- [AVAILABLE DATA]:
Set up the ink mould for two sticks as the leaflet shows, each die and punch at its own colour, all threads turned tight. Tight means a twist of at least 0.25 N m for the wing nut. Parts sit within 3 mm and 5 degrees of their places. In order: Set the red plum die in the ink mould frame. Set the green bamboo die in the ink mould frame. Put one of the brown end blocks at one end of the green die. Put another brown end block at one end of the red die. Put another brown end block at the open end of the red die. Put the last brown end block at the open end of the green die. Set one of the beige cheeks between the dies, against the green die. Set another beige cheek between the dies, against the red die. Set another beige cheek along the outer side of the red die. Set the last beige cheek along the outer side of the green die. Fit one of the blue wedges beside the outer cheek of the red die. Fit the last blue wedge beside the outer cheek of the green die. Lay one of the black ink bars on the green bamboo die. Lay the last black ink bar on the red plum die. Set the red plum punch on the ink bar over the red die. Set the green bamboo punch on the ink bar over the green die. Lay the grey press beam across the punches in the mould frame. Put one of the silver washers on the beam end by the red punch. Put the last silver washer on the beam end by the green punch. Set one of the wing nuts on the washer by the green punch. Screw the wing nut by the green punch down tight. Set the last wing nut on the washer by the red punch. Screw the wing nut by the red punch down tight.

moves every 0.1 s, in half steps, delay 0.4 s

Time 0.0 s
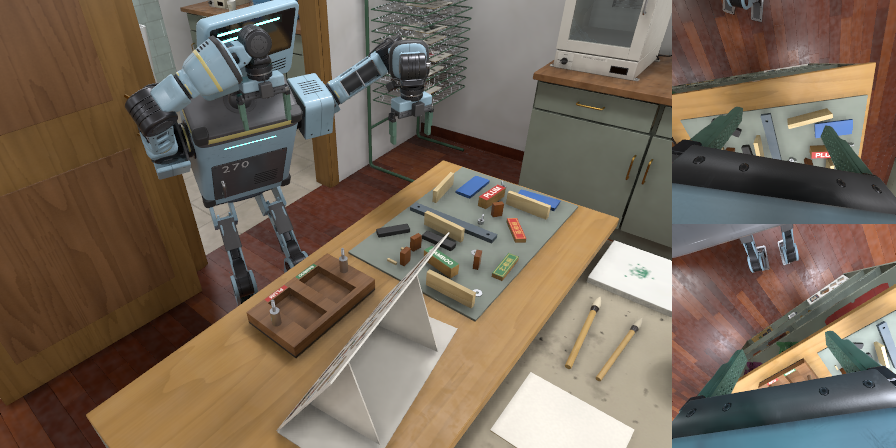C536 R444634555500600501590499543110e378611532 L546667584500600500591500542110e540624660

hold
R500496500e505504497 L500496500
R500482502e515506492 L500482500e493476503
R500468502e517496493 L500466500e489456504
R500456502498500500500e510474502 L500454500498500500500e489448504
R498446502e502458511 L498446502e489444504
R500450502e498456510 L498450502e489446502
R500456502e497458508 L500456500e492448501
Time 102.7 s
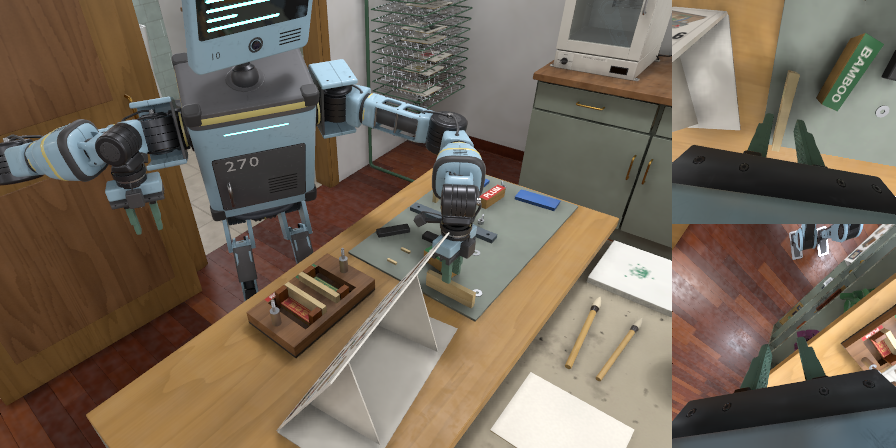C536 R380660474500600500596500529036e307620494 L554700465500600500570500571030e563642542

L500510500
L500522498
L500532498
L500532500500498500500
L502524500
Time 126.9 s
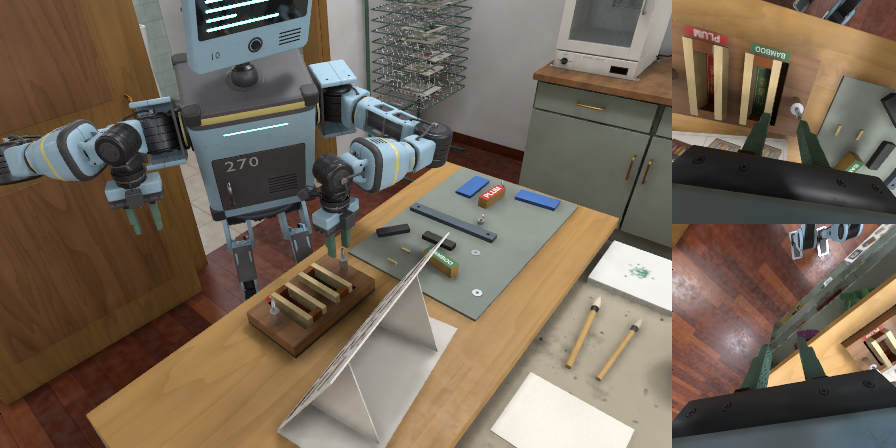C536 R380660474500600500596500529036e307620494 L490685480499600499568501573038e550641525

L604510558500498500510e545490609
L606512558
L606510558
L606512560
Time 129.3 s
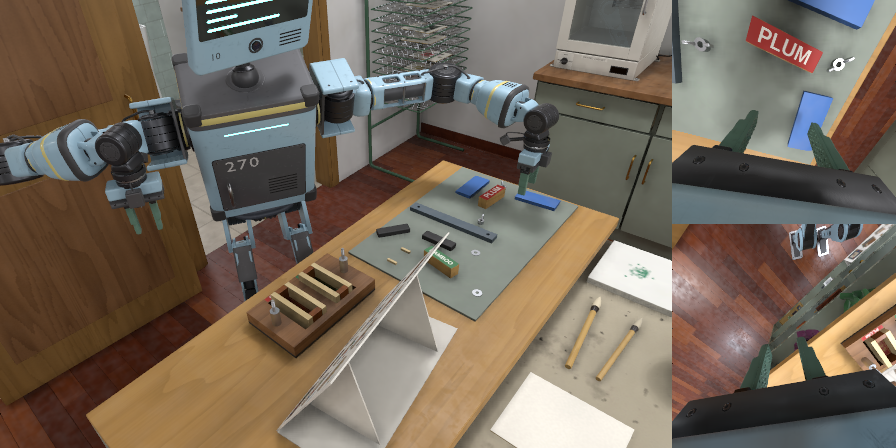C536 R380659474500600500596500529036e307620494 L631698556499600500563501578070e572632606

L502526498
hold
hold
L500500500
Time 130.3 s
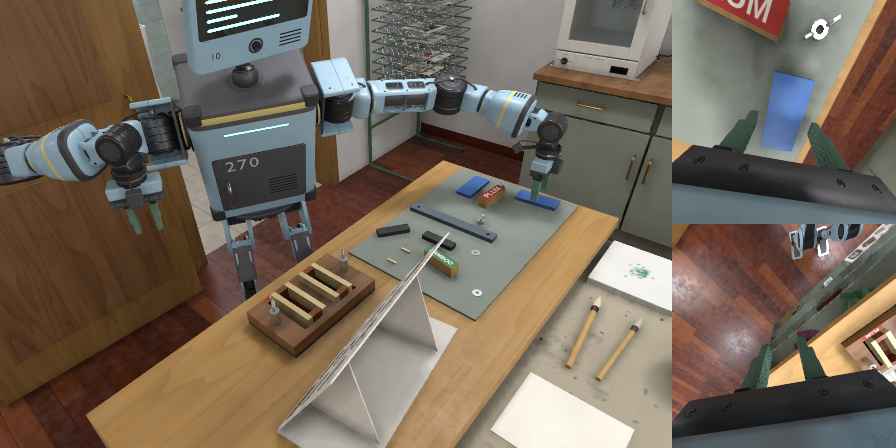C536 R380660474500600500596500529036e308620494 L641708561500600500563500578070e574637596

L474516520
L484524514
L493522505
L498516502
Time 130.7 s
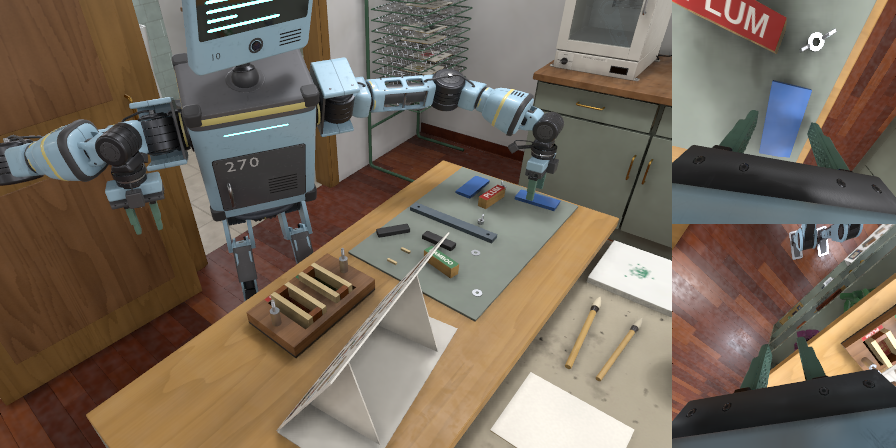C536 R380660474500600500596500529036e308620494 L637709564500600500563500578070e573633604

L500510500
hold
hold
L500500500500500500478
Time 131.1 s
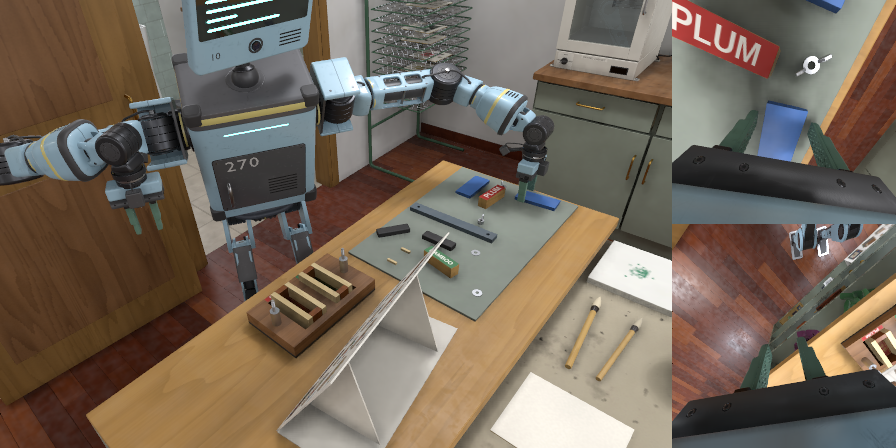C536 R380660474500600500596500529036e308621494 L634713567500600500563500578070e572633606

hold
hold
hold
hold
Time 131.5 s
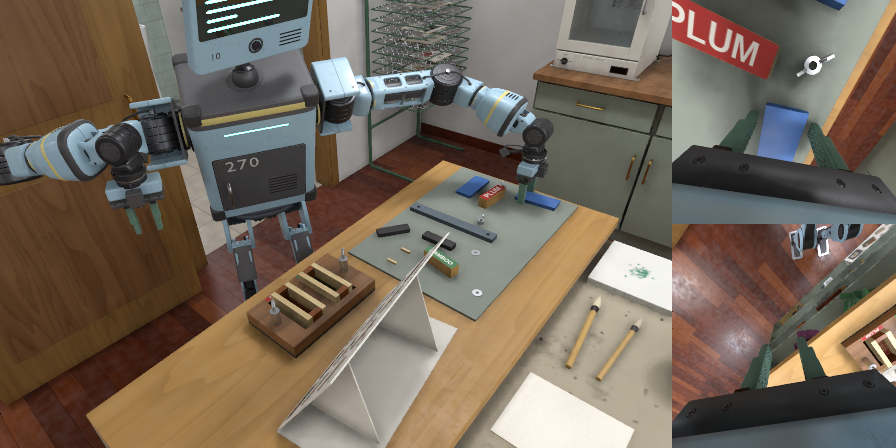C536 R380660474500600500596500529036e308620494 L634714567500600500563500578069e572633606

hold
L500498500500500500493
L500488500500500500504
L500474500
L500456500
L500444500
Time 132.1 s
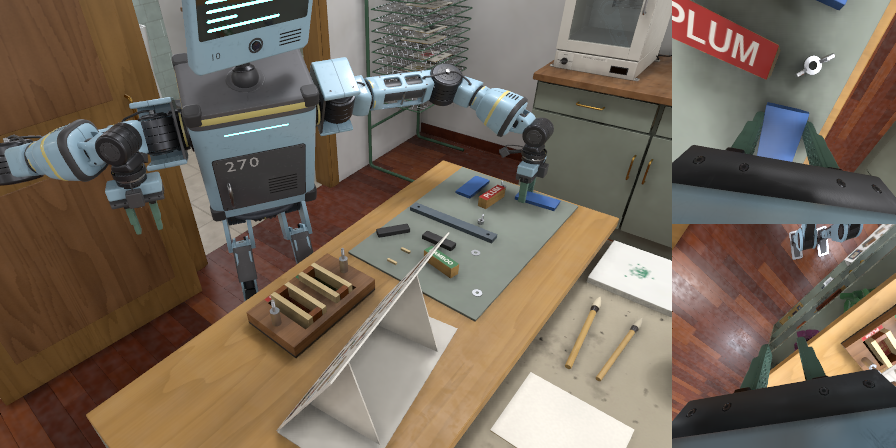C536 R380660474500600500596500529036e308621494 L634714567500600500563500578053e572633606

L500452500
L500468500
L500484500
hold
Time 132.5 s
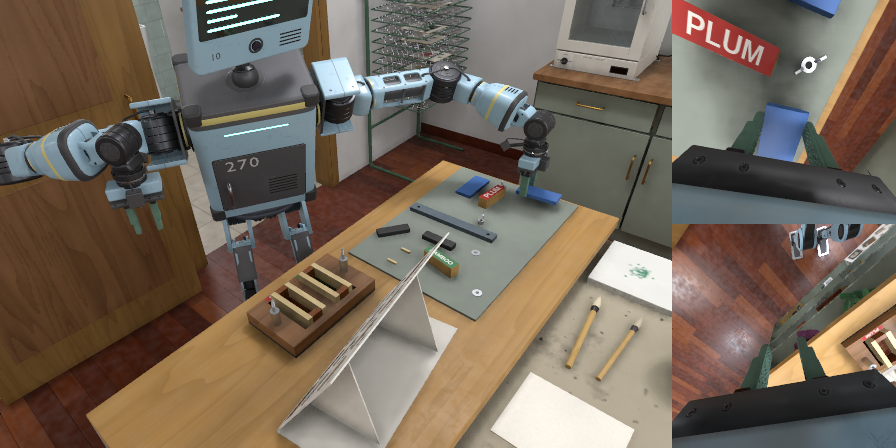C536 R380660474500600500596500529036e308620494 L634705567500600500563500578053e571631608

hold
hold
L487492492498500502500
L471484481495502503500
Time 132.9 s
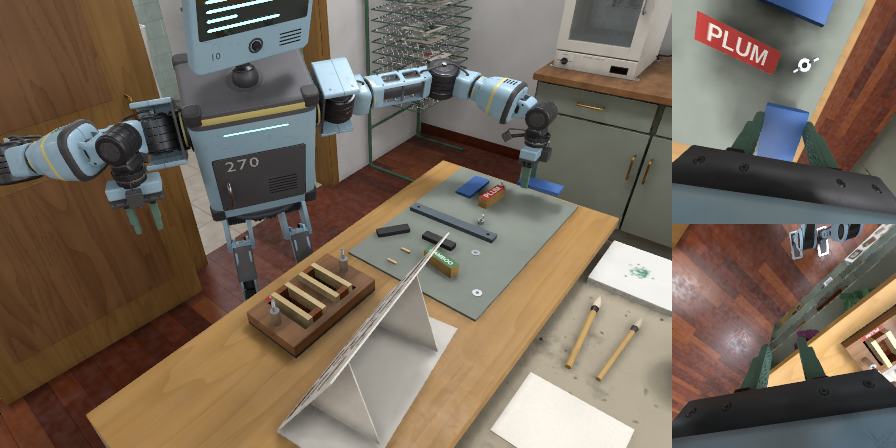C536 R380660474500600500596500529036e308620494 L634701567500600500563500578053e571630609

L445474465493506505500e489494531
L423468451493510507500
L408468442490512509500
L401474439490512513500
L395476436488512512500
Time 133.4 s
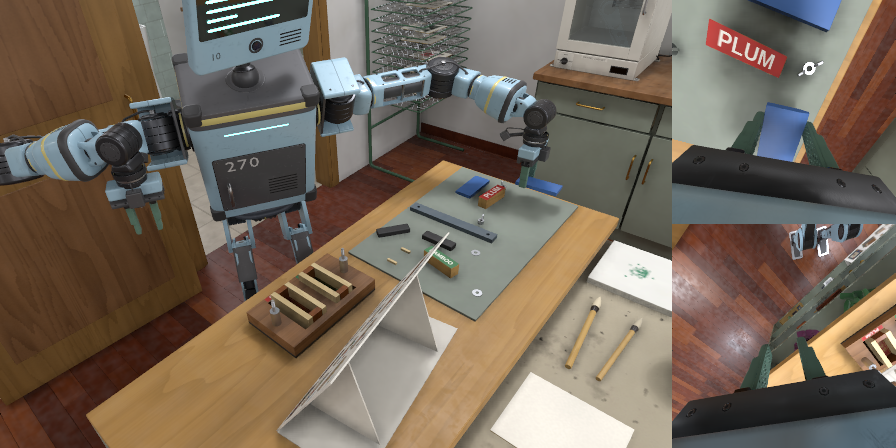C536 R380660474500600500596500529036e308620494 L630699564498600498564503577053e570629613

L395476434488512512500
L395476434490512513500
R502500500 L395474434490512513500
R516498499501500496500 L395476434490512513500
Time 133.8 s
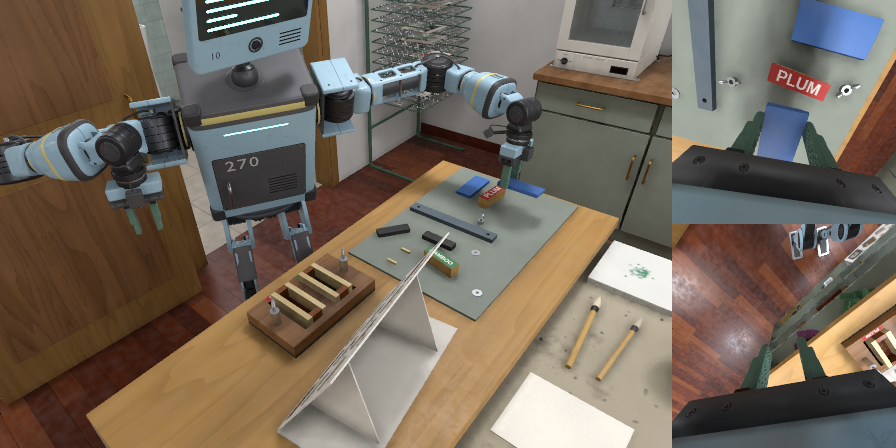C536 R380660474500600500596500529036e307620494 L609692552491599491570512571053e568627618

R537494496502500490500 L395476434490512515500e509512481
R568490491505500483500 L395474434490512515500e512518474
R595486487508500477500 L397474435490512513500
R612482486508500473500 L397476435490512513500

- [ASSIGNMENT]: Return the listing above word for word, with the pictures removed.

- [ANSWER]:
Set up the ink mould for two sticks as the leaflet shows, each die and punch at its own colour, all threads turned tight. Tight means a twist of at least 0.25 N m for the wing nut. Parts sit within 3 mm and 5 degrees of their places. In order: Set the red plum die in the ink mould frame. Set the green bamboo die in the ink mould frame. Put one of the brown end blocks at one end of the green die. Put another brown end block at one end of the red die. Put another brown end block at the open end of the red die. Put the last brown end block at the open end of the green die. Set one of the beige cheeks between the dies, against the green die. Set another beige cheek between the dies, against the red die. Set another beige cheek along the outer side of the red die. Set the last beige cheek along the outer side of the green die. Fit one of the blue wedges beside the outer cheek of the red die. Fit the last blue wedge beside the outer cheek of the green die. Lay one of the black ink bars on the green bamboo die. Lay the last black ink bar on the red plum die. Set the red plum punch on the ink bar over the red die. Set the green bamboo punch on the ink bar over the green die. Lay the grey press beam across the punches in the mould frame. Put one of the silver washers on the beam end by the red punch. Put the last silver washer on the beam end by the green punch. Set one of the wing nuts on the washer by the green punch. Screw the wing nut by the green punch down tight. Set the last wing nut on the washer by the red punch. Screw the wing nut by the red punch down tight.

moves every 0.1 s, in half steps, delay 0.4 s

Time 0.0 s
C536 R444634555500600501590499543110e378611532 L546667584500600500591500542110e540624660

hold
R500496500e505504497 L500496500
R500482502e515506492 L500482500e493476503
R500468502e517496493 L500466500e489456504
R500456502498500500500e510474502 L500454500498500500500e489448504
R498446502e502458511 L498446502e489444504
R500450502e498456510 L498450502e489446502
R500456502e497458508 L500456500e492448501
Time 102.7 s
C536 R380660474500600500596500529036e307620494 L554700465500600500570500571030e563642542

L500510500
L500522498
L500532498
L500532500500498500500
L502524500
Time 126.9 s
C536 R380660474500600500596500529036e307620494 L490685480499600499568501573038e550641525

L604510558500498500510e545490609
L606512558
L606510558
L606512560
Time 129.3 s
C536 R380659474500600500596500529036e307620494 L631698556499600500563501578070e572632606

L502526498
hold
hold
L500500500
Time 130.3 s
C536 R380660474500600500596500529036e308620494 L641708561500600500563500578070e574637596

L474516520
L484524514
L493522505
L498516502
Time 130.7 s
C536 R380660474500600500596500529036e308620494 L637709564500600500563500578070e573633604

L500510500
hold
hold
L500500500500500500478
Time 131.1 s
C536 R380660474500600500596500529036e308621494 L634713567500600500563500578070e572633606

hold
hold
hold
hold
Time 131.5 s
C536 R380660474500600500596500529036e308620494 L634714567500600500563500578069e572633606

hold
L500498500500500500493
L500488500500500500504
L500474500
L500456500
L500444500
Time 132.1 s
C536 R380660474500600500596500529036e308621494 L634714567500600500563500578053e572633606

L500452500
L500468500
L500484500
hold
Time 132.5 s
C536 R380660474500600500596500529036e308620494 L634705567500600500563500578053e571631608

hold
hold
L487492492498500502500
L471484481495502503500
Time 132.9 s
C536 R380660474500600500596500529036e308620494 L634701567500600500563500578053e571630609

L445474465493506505500e489494531
L423468451493510507500
L408468442490512509500
L401474439490512513500
L395476436488512512500
Time 133.4 s
C536 R380660474500600500596500529036e308620494 L630699564498600498564503577053e570629613

L395476434488512512500
L395476434490512513500
R502500500 L395474434490512513500
R516498499501500496500 L395476434490512513500
Time 133.8 s
C536 R380660474500600500596500529036e307620494 L609692552491599491570512571053e568627618

R537494496502500490500 L395476434490512515500e509512481
R568490491505500483500 L395474434490512515500e512518474
R595486487508500477500 L397474435490512513500
R612482486508500473500 L397476435490512513500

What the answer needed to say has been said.